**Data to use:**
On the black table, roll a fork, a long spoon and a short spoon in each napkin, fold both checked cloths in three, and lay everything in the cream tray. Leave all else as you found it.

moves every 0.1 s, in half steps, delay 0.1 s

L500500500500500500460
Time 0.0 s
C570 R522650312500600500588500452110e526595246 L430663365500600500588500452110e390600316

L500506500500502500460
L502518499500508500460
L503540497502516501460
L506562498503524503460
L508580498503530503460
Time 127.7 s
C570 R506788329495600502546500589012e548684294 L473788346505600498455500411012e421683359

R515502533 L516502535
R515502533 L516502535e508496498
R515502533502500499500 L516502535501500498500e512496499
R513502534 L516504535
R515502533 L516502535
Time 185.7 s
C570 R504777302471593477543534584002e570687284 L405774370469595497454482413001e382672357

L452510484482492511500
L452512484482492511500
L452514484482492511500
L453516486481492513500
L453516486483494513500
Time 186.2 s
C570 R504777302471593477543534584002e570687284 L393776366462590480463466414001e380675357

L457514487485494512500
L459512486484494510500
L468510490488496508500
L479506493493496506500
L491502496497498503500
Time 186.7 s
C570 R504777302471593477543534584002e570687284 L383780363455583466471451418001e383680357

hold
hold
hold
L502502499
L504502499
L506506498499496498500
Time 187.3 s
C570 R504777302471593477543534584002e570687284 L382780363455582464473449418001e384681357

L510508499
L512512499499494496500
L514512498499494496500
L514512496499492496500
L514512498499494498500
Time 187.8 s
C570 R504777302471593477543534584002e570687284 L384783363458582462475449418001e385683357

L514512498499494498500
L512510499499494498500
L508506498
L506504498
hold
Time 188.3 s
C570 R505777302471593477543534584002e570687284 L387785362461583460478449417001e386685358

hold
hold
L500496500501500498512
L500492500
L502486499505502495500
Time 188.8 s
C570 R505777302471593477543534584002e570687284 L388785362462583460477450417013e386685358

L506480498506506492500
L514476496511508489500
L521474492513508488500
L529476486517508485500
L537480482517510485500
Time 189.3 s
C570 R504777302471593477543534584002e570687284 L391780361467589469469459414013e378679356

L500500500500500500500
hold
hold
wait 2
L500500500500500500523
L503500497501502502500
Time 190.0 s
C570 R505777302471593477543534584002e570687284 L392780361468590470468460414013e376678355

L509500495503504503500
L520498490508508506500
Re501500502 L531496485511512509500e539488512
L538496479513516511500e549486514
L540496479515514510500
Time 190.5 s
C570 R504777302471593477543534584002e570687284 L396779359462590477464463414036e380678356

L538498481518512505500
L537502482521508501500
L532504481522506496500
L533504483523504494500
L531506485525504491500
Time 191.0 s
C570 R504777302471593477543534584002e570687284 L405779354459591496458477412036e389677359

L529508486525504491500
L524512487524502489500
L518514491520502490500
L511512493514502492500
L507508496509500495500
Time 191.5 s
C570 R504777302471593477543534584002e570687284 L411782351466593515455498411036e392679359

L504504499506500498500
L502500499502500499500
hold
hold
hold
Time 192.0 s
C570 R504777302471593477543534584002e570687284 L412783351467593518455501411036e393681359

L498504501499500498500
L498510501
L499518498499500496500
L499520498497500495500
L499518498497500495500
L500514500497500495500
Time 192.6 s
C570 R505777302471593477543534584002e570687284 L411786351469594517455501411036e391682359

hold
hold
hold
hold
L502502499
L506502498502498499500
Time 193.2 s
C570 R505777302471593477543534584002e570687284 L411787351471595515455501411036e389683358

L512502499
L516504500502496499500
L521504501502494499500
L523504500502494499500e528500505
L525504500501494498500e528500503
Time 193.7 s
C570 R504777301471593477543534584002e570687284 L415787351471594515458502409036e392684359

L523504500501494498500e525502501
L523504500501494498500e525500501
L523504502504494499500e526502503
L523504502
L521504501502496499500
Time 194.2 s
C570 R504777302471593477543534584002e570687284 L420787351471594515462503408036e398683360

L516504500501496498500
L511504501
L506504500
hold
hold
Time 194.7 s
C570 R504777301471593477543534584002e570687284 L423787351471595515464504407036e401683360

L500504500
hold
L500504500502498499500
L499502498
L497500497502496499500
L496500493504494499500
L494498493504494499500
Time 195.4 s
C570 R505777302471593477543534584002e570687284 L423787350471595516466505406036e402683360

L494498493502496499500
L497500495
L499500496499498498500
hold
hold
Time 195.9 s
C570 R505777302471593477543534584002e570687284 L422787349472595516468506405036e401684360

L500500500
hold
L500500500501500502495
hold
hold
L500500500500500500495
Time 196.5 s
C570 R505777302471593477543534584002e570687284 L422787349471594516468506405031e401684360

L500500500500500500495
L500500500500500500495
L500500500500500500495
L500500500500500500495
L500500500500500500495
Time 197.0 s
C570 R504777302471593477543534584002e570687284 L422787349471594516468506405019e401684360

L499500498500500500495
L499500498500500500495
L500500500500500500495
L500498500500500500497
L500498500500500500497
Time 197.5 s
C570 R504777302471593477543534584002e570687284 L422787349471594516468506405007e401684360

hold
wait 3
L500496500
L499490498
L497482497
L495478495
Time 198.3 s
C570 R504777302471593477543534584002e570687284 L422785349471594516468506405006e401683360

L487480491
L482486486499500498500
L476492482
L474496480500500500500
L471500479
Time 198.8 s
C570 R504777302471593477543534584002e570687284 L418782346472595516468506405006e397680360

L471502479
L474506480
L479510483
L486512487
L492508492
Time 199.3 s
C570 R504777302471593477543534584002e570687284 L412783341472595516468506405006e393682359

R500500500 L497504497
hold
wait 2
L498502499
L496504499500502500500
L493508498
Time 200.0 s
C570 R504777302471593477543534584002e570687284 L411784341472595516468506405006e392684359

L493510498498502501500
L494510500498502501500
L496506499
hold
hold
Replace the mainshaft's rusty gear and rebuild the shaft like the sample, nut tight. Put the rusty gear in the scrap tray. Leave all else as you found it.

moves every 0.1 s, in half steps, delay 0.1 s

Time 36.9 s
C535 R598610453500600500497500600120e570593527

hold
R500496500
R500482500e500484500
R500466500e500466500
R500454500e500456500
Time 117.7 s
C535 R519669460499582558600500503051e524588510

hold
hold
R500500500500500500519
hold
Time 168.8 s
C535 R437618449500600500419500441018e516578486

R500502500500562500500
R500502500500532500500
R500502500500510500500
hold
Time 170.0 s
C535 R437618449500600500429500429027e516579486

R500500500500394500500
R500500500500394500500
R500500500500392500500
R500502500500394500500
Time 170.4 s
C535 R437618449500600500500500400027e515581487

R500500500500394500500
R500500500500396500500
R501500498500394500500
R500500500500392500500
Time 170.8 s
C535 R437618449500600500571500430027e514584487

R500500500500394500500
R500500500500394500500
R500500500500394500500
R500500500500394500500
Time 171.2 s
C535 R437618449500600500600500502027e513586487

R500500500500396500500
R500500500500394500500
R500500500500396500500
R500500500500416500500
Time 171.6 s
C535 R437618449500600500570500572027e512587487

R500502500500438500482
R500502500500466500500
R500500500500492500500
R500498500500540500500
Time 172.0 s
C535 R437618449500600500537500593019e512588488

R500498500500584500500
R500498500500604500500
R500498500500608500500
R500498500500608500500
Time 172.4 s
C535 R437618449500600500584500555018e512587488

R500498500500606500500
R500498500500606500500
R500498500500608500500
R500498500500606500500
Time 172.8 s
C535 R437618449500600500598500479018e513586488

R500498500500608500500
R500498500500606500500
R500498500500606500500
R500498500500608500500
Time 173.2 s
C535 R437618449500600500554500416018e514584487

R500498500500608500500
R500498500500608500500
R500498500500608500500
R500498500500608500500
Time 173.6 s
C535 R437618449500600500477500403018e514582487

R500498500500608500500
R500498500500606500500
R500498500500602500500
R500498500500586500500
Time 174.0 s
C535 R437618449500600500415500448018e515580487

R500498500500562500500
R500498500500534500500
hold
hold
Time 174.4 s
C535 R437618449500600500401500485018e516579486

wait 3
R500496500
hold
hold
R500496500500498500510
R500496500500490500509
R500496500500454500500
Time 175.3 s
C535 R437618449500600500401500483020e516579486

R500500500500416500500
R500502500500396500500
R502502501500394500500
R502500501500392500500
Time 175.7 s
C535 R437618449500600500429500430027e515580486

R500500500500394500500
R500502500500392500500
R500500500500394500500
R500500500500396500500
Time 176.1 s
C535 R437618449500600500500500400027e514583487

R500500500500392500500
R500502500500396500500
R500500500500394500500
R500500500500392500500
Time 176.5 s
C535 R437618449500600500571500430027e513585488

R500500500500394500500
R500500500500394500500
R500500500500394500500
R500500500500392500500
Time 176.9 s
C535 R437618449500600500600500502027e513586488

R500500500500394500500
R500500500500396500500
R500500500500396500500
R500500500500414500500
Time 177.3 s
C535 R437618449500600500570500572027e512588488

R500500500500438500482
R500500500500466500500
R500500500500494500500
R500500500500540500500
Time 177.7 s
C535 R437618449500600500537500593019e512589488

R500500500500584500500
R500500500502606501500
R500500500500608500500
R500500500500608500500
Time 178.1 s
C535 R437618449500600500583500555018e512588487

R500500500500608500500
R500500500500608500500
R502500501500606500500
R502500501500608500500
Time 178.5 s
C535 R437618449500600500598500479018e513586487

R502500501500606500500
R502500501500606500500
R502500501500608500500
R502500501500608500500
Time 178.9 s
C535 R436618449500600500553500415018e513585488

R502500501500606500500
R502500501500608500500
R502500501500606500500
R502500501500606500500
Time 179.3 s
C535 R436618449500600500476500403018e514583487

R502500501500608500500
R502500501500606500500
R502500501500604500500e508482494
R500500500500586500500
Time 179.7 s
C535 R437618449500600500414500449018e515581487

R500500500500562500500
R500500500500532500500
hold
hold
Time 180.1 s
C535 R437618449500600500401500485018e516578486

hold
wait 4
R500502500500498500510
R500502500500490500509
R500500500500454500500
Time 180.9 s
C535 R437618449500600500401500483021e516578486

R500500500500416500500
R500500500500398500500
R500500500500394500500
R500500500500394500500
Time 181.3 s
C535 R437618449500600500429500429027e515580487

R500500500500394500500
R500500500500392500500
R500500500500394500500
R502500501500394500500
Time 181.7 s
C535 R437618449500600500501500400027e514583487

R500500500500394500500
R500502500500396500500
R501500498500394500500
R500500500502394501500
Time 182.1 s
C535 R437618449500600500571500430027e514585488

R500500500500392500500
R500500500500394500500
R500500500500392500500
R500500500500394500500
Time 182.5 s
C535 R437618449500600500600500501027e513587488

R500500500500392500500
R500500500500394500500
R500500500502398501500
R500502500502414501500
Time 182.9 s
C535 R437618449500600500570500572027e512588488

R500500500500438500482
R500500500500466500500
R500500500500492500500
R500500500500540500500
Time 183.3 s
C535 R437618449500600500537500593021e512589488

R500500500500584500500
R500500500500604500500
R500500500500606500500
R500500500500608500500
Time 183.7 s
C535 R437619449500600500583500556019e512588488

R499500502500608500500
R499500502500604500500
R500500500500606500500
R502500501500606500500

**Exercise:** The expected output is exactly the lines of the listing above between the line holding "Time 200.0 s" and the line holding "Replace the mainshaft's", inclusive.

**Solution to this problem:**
Time 200.0 s
C570 R504777302471593477543534584002e570687284 L411784341472595516468506405006e392684359

L493510498498502501500
L494510500498502501500
L496506499
hold
hold
Replace the mainshaft's rusty gear and rebuild the shaft like the sample, nut tight. Put the rusty gear in the scrap tray. Leave all else as you found it.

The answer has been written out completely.